The following changes since commit 6d128e1e72bf082542e85f72e6b7ddd704193588:

Revert "Makefile: Fix install error with make -j option" (2013-07-10 19:02:51 -0700)

are available in the git repository at:

git://git.kernel.org/pub/scm/linux/kernel/git/tip/tip.git x86-urgent-for-linus

for you to fetch changes up to 4df05f361937ee86e5a8c9ead8aeb6a19ea9b7d7:

x86: Make sure IDT is page aligned (2013-07-16 15:14:48 -0700)

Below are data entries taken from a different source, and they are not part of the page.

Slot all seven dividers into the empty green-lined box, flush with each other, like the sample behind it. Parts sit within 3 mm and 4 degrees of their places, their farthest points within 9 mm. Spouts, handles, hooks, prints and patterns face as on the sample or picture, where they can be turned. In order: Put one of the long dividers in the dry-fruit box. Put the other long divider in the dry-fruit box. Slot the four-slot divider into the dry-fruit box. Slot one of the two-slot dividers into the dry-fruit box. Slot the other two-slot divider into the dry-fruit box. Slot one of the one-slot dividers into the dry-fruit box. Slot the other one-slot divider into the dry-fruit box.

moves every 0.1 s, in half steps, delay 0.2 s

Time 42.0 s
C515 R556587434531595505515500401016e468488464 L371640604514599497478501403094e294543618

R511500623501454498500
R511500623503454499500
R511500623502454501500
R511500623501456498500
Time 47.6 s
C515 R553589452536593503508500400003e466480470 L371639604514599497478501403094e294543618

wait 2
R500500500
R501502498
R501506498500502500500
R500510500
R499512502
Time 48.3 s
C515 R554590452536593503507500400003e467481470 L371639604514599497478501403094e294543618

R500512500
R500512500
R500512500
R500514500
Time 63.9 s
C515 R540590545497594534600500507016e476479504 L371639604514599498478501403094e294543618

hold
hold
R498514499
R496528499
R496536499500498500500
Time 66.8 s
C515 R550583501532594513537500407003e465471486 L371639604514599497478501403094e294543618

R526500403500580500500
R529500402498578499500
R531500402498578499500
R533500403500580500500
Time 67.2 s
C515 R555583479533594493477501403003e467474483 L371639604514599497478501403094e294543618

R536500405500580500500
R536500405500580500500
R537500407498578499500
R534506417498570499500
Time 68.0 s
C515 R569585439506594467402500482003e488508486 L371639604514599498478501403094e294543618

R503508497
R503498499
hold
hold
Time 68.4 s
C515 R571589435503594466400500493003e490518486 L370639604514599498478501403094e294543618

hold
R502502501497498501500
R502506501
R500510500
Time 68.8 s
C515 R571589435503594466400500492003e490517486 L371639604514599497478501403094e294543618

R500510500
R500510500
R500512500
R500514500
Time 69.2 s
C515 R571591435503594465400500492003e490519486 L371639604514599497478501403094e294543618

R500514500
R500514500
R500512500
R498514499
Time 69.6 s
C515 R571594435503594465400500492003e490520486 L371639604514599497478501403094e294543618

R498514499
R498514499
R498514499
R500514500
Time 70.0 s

----------------------------------------------------------------
H. Peter Anvin (1):
x86, suspend: Handle CPUs which fail to #GP on RDMSR

Kees Cook (1):
x86: Make sure IDT is page aligned

Matt Fleming (2):
efivars: check for EFI_RUNTIME_SERVICES
Revert "UEFI: Don't pass boot services regions to SetVirtualAddressMap()"

Xiong Zhou (1):
x86/platform/ce4100: Add header file for reboot type

arch/x86/kernel/acpi/sleep.c | 18 ++++++++++++++++--
arch/x86/kernel/head_64.S | 15 ---------------
arch/x86/kernel/tracepoint.c | 6 ++----
arch/x86/kernel/traps.c | 12 ++++++------
arch/x86/platform/ce4100/ce4100.c | 1 +
arch/x86/platform/efi/efi.c | 7 -------
drivers/firmware/efi/efivars.c | 3 +++
7 files changed, 28 insertions(+), 34 deletions(-)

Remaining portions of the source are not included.